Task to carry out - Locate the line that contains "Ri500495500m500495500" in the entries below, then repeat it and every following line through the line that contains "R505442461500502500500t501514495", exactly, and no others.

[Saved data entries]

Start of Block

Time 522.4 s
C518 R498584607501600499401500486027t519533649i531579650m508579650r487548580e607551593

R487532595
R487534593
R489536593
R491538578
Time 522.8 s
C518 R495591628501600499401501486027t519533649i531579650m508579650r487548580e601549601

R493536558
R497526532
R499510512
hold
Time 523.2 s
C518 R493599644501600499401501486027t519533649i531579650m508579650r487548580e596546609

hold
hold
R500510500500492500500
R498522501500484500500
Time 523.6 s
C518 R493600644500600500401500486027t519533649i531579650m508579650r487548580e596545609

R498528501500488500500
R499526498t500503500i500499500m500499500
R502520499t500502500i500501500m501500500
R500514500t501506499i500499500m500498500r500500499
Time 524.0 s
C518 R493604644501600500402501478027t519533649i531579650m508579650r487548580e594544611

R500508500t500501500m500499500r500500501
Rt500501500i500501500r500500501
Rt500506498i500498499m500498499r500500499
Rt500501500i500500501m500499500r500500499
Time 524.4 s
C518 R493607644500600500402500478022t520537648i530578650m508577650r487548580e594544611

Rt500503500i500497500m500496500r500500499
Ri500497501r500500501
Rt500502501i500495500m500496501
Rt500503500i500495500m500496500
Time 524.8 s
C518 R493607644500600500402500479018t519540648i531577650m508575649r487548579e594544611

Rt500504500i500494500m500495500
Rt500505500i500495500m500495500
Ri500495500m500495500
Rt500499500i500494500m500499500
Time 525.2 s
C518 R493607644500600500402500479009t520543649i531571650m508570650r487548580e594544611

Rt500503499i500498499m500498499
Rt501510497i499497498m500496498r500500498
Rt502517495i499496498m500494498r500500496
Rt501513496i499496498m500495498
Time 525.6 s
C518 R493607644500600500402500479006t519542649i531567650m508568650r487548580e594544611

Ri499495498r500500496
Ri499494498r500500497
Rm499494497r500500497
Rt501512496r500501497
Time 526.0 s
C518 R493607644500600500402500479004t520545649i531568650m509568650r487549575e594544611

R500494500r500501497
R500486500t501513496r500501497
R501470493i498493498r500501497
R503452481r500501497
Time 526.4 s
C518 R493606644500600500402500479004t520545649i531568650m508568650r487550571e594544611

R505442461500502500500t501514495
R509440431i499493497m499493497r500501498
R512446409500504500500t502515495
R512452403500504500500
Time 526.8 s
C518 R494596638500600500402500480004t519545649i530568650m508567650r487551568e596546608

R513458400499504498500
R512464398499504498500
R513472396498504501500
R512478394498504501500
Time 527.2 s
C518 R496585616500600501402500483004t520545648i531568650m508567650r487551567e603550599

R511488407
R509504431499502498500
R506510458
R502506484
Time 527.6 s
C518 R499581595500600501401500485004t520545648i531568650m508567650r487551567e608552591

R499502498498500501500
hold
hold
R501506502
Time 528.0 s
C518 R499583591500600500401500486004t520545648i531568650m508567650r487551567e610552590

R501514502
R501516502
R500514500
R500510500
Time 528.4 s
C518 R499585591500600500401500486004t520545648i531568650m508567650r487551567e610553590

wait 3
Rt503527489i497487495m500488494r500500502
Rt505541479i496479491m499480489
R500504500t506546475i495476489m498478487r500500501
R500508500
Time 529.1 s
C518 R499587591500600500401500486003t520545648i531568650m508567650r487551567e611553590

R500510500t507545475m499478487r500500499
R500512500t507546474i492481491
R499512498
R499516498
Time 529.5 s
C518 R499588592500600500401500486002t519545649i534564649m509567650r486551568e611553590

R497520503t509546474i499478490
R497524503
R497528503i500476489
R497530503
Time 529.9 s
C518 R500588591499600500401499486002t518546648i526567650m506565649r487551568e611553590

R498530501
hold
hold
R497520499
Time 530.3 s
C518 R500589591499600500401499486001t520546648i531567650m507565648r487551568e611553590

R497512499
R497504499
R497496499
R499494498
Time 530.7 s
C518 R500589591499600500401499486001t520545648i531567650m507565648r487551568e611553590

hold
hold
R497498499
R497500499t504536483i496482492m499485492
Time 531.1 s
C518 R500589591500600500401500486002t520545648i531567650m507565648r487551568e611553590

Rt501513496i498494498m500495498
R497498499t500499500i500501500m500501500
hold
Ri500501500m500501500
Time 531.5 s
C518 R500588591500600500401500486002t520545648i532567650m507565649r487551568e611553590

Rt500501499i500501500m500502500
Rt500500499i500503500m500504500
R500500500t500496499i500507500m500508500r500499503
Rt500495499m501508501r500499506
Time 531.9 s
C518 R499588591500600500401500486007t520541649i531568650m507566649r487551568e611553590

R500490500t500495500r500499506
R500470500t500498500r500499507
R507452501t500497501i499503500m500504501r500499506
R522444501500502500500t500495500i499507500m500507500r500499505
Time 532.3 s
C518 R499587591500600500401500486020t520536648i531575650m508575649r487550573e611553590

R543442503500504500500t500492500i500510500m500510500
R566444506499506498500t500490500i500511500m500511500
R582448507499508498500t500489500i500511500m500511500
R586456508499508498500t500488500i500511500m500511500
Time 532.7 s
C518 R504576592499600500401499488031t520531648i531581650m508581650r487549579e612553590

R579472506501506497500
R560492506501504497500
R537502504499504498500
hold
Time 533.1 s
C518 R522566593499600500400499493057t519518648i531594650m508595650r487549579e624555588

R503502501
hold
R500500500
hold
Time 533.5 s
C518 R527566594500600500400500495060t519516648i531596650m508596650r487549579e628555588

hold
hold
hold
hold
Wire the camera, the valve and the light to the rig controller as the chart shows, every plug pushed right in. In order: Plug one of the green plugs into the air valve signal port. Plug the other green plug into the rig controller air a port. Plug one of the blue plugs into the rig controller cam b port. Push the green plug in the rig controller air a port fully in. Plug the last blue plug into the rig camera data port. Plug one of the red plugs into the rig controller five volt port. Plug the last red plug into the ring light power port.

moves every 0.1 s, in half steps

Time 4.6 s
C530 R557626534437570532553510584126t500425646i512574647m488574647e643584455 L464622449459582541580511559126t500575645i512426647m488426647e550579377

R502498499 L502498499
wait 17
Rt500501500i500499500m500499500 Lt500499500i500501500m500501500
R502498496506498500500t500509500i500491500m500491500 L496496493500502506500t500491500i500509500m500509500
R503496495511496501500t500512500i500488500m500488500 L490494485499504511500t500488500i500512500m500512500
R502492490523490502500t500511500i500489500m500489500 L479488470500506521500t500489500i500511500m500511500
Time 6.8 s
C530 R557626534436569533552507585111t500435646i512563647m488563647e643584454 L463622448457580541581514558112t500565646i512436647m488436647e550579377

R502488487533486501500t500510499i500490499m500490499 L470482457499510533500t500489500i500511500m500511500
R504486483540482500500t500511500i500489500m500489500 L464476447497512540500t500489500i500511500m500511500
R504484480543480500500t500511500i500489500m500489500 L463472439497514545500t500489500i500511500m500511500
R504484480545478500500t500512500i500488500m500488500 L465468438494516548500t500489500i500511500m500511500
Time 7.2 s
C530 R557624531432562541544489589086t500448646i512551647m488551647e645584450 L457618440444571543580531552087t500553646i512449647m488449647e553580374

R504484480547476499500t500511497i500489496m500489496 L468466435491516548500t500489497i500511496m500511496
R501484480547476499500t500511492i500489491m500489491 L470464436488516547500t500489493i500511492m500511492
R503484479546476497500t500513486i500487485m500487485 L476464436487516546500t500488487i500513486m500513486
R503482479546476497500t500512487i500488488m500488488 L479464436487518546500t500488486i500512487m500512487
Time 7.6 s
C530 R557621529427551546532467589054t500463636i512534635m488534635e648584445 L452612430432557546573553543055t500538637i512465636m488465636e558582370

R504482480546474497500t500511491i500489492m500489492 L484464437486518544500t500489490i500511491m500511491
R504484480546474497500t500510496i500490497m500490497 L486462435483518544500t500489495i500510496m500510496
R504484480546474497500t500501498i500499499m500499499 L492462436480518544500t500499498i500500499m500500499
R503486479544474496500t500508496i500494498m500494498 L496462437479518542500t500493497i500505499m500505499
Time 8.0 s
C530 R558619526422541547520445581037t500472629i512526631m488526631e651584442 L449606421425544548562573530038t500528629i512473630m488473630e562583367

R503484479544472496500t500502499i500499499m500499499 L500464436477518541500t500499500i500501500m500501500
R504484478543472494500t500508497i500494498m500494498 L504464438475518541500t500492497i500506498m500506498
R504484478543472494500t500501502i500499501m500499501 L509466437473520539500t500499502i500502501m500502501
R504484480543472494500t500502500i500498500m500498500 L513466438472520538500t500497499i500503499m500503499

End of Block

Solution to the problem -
Ri500495500m500495500
Rt500499500i500494500m500499500
Time 525.2 s
C518 R493607644500600500402500479009t520543649i531571650m508570650r487548580e594544611

Rt500503499i500498499m500498499
Rt501510497i499497498m500496498r500500498
Rt502517495i499496498m500494498r500500496
Rt501513496i499496498m500495498
Time 525.6 s
C518 R493607644500600500402500479006t519542649i531567650m508568650r487548580e594544611

Ri499495498r500500496
Ri499494498r500500497
Rm499494497r500500497
Rt501512496r500501497
Time 526.0 s
C518 R493607644500600500402500479004t520545649i531568650m509568650r487549575e594544611

R500494500r500501497
R500486500t501513496r500501497
R501470493i498493498r500501497
R503452481r500501497
Time 526.4 s
C518 R493606644500600500402500479004t520545649i531568650m508568650r487550571e594544611

R505442461500502500500t501514495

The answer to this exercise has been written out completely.